And the Dam Begins to Break, SpaceX Awarded First EELV Class Launches

SpaceX Falcon 9Credit: S Money

SpaceX Falcon 9
Credit: S Money

Following up on yesterday’s surprise announcement  in Space News that the Air Force was setting aside 14 EELV class launch opportunities for competitive bidding starting in 2015, Aviation Week is reporting that a separate but related Air Force launch procurement effort, the Orbital/Suborbital (OSP-3) is making its first two awards to SpaceX.  The OSP program is functioning both as a development path for smaller vehicles, as well as a stepping stone towards  competitive procurement for the larger Evolved Expendable Launch Vehicle program.

Here is the press release from SpaceX:


(Hawthorne, CA) — The United States Air Force Space and Missile Systems Center has awarded SpaceX two Evolved Expendable Launch Vehicle (EELV)-class missions:  DSCOVR (Deep Space Climate Observatory) and STP-2 (Space Test Program 2). To be launched on SpaceX’s Falcon launch vehicles in 2014 and 2015 respectively, the awards mark the first EELV-class missions awarded to the company to date.

“SpaceX deeply appreciates and is honored by the vote of confidence shown by the Air Force in our Falcon launch vehicles,” said Elon Musk, CEO and chief designer, SpaceX. “We look forward to providing high reliability access to space with lift capability to orbit that is substantially greater than any other launch vehicle in the world.”

The DSCOVR mission will be launched aboard a Falcon 9 and is currently slated for late 2014, while STP-2 will be launched aboard the Falcon Heavy and is targeted for mid-2015. Both are expected to launch from Space Launch Complex 40 at Cape Canaveral Air Force Station, Florida.

Both missions fall under Orbital/Suborbital Program-3 (OSP-3), an indefinite-delivery/indefinite-quantity contract for the US Air Force Rocket Systems Launch Program. OSP-3 represents the first Air Force contract designed to provide new entrants to the EELV program an opportunity to demonstrate their vehicle capabilities.

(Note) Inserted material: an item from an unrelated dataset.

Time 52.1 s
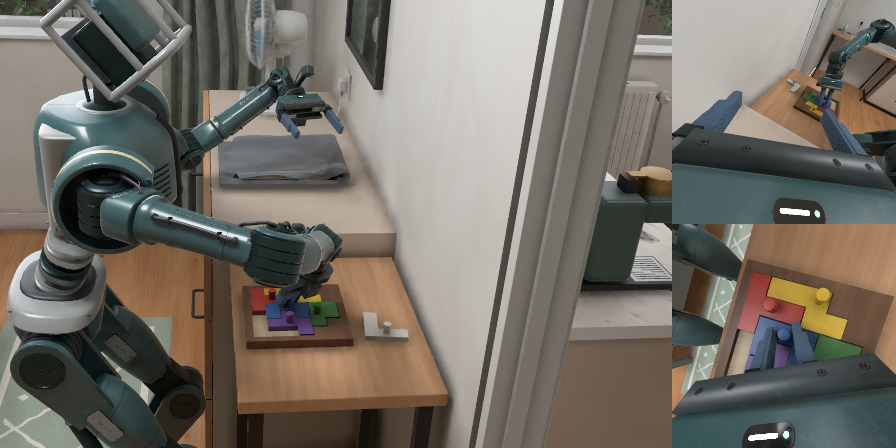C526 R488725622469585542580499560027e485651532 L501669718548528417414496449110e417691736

The two missions will support the EELV certification process for both the Falcon 9 and Falcon Heavy. Falcon Heavy, the most powerful rocket in the world, is expected to take its first flight in the second half of 2013. Building on reliable flight proven architecture, the Falcon 9 and Falcon Heavy launch vehicles are designed for exceptional reliability, meeting the stringent U.S. Air Force requirements for the Evolved Expendable Launch Vehicle (EELV) program.

End Press Release

The two awards mark a potential sea change in the launch industry, and the beginning of the end of the ULA monopoly. Provided it is successful, the  launch of DSCOVR aboard a Falcon 9 V1.1 in two years will pave the way for a full competition for 14 EELV slots beginning the following year.

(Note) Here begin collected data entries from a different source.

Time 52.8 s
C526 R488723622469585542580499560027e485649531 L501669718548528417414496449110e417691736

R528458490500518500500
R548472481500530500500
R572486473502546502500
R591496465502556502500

Readers may remember that the Deep Space Climate Observatory is the same spacecraft which was originally named Triana, and originally proposed by former Vice-President Al Gore to provide continuous imagery of planet Earth available on the internet.  Shelved for political reasons, because the incoming Bush Administration did not like what it perceived as environmental overtones, the spacecraft which will also measure the amount of sunlight our planet reflects back into space, has been sitting in storage ever since.

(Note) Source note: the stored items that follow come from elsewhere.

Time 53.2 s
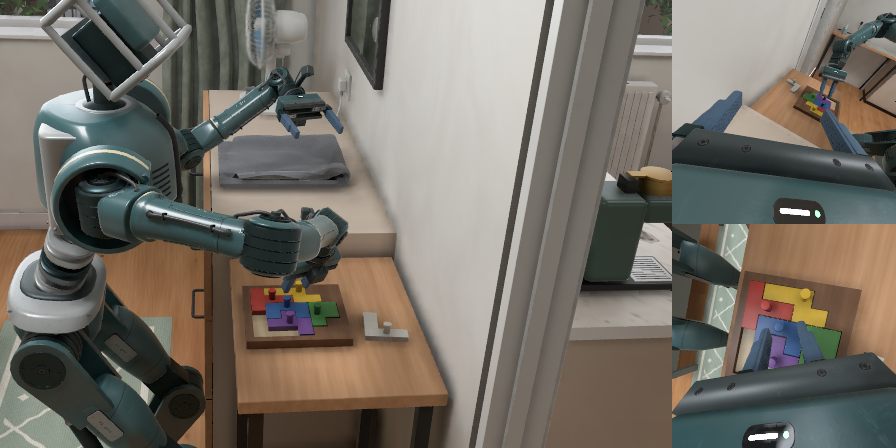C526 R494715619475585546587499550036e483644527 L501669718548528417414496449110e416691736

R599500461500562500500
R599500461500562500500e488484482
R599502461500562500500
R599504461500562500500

The second award, for a Falcon Heavy test payload in 2015 is in some ways even more significant because of the potential to cement the 53 Ton heavy lift booster as a legitimate and proven alternative for mission planning not just for DOD and NRO, but also for NASA as well as private development efforts which are beginning to emerge.

In many ways, the remainder of this decade is beginning to look every bit as exciting as the golden age of launch vehicle development in the early 1960’s, with one very signficant difference. Unlike that era, cost is now a primary driver and meaningful advances are far more likely to stay with us. The space frontier,  at long last, could really be open for business.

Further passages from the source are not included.